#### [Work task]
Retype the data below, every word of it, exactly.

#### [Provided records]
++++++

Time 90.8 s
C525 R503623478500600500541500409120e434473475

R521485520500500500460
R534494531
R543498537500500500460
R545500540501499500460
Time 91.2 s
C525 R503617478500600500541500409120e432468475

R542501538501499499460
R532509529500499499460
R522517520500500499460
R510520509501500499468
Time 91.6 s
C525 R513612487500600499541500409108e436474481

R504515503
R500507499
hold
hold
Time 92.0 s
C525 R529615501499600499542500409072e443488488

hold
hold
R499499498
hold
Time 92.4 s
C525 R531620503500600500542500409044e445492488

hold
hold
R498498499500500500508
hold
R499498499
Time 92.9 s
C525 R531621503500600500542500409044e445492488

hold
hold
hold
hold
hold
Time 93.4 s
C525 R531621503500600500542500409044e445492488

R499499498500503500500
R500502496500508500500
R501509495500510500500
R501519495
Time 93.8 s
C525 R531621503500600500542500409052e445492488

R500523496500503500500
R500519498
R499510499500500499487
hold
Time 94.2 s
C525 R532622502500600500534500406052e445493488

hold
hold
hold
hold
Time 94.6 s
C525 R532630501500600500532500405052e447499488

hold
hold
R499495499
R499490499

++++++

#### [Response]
Time 90.8 s
C525 R503623478500600500541500409120e434473475

R521485520500500500460
R534494531
R543498537500500500460
R545500540501499500460
Time 91.2 s
C525 R503617478500600500541500409120e432468475

R542501538501499499460
R532509529500499499460
R522517520500500499460
R510520509501500499468
Time 91.6 s
C525 R513612487500600499541500409108e436474481

R504515503
R500507499
hold
hold
Time 92.0 s
C525 R529615501499600499542500409072e443488488

hold
hold
R499499498
hold
Time 92.4 s
C525 R531620503500600500542500409044e445492488

hold
hold
R498498499500500500508
hold
R499498499
Time 92.9 s
C525 R531621503500600500542500409044e445492488

hold
hold
hold
hold
hold
Time 93.4 s
C525 R531621503500600500542500409044e445492488

R499499498500503500500
R500502496500508500500
R501509495500510500500
R501519495
Time 93.8 s
C525 R531621503500600500542500409052e445492488

R500523496500503500500
R500519498
R499510499500500499487
hold
Time 94.2 s
C525 R532622502500600500534500406052e445493488

hold
hold
hold
hold
Time 94.6 s
C525 R532630501500600500532500405052e447499488

hold
hold
R499495499
R499490499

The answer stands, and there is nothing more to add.